Rhythmic crowd bobbing on a grandstand simulator

• Published in: Journal of sound and vibration Vol. 332; no. 2; pp. 442 - 454
• Main Authors: Comer, A.J., Blakeborough, A., Williams, M.S.
• Format: Journal Article
• Language: English
• Published: Kidlington Elsevier Ltd 21.01.2013; Elsevier
• Subjects: Dynamic loads; Dynamical systems; Dynamics; Exact sciences and technology; Fundamental areas of phenomenology (including applications); Grandstands; Harmonics; Physics; Simulation; Solid mechanics; Spools; Structural and continuum mechanics; Vibration; Vibration, mechanical wave, dynamic stability (aeroelasticity, vibration control...); Vibration; Coordination; Crowd; Collective process; Vibration test; Cantilever; Experimental study; Stadia; Energy supply; Uncertain system; Harmonic generator; Annoyance; Comfort; Rebound; Energy absorption; Structural analysis; Dynamic load
• ISSN: 0022-460X; 1095-8568
• DOI: 10.1016/j.jsv.2012.08.012

It is widely accepted that concerted human activity such as bouncing or bobbing can excite cantilever grandstands. Crowd coordination can be unwitting and may be exacerbated by structural motion caused by resonant structural response. This is an area of uncertainty in the design and analysis of modern grandstands. This paper presents experimental measurement and analysis of rhythmic crowd bobbing loads obtained from tests on a grandstand simulator with two distinct support conditions; (a) rigid, and; (b) flexible. It was found that significant structural vibration at the bobbing frequency did not increase the effective bobbing load.
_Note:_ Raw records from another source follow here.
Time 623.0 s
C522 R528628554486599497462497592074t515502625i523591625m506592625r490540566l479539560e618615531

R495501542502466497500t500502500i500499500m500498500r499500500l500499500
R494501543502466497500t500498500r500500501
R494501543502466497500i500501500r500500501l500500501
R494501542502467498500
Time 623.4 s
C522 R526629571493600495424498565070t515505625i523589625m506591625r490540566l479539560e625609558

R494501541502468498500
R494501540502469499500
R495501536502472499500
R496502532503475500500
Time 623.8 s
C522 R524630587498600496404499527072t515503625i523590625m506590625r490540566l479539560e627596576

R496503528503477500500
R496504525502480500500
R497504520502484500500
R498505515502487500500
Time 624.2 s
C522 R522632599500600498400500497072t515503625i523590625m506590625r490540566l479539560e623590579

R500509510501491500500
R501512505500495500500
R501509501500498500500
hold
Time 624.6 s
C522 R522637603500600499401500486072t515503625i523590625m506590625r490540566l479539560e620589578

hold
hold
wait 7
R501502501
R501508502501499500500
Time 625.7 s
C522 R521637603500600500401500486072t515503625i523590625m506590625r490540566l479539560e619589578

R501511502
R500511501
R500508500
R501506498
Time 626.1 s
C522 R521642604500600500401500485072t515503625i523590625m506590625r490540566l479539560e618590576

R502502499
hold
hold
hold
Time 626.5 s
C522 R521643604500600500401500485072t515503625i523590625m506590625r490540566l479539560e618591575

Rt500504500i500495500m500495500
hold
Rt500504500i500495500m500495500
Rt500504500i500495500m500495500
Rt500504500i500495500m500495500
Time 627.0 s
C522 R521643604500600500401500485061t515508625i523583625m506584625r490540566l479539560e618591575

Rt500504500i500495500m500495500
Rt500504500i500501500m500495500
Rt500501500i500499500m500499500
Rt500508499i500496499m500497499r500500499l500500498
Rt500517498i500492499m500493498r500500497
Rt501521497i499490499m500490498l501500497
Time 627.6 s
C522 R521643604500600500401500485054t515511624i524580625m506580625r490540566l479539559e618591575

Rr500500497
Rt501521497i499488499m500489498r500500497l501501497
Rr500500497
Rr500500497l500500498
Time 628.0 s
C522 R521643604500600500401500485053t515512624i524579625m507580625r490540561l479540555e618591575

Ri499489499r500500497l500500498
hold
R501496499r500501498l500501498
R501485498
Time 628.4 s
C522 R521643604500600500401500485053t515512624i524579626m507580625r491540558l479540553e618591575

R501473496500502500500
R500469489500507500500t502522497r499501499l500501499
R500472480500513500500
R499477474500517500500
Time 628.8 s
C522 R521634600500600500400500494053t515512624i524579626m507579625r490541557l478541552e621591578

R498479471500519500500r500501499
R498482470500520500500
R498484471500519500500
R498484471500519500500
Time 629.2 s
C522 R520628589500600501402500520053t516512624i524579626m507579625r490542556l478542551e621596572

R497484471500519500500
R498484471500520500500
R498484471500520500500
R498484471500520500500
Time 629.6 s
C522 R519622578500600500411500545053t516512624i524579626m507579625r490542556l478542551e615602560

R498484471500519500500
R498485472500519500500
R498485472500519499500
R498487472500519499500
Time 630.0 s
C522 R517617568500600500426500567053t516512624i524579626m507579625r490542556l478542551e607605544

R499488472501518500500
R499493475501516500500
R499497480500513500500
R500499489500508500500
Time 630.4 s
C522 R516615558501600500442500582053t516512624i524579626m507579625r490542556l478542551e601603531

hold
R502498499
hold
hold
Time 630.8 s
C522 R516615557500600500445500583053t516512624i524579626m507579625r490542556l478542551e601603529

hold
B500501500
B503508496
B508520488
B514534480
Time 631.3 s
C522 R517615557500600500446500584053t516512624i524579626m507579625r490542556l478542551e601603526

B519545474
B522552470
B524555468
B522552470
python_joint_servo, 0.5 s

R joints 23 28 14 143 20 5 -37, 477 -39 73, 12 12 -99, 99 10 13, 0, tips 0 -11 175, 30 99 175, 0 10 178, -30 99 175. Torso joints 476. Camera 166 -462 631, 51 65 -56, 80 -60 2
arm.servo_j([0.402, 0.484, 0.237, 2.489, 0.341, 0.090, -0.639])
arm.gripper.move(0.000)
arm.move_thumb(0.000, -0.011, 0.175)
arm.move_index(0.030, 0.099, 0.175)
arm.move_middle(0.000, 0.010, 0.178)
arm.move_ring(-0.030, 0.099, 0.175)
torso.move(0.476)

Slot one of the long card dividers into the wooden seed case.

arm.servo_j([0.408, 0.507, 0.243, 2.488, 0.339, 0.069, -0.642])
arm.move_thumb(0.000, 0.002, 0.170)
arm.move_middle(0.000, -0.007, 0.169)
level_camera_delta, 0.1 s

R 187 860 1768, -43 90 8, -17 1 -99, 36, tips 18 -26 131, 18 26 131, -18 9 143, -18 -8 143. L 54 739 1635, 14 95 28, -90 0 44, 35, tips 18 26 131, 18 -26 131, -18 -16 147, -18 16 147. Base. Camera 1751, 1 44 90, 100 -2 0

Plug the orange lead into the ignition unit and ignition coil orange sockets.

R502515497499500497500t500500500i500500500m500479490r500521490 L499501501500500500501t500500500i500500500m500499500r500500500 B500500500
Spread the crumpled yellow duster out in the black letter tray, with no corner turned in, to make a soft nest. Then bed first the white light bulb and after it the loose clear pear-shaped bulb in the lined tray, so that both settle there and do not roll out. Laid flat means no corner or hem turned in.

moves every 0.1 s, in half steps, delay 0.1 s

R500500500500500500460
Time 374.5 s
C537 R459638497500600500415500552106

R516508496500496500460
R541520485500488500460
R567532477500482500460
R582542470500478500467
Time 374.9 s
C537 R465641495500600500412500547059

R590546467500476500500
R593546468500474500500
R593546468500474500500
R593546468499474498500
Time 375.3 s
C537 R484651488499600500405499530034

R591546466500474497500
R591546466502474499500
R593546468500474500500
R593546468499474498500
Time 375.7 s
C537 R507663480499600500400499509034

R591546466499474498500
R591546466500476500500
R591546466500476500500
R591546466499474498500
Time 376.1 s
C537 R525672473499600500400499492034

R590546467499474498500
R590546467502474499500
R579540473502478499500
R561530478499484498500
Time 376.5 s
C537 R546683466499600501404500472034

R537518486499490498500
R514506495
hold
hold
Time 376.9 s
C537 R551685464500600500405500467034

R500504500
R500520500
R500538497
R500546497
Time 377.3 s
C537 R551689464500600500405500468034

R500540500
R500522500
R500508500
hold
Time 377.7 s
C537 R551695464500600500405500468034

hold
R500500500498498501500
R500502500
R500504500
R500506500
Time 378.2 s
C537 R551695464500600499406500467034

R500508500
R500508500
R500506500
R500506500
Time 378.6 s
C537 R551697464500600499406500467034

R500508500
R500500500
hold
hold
Structural motion at the bobbing frequency caused a reduction in the dynamic load factor (DLF) at the frequency of the second harmonic while those at the first and third harmonics were unaffected. Two plausible reasons for this are: (a) the bobbing group were unable to supply significant energy to the system at the frequency of the second harmonic; (b) the bobbing group altered their bobbing style to reduce the response of the grandstand simulator. It was deduced that the bobbing group did not absorb energy from the dynamic system. Furthermore, dynamic load factors for groups of test subjects bobbing on a rigid structure were typically greater than those of synthesised groups derived from individuals bobbing alone, possibly due to group effects such as audio and visual stimuli from neighbouring test subjects. Last, the vibration levels experienced by the test subjects appear to be below levels likely to cause discomfort. This is to be expected as the test subjects were themselves controlling the magnitude and duration of vibration for the bobbing tests considered.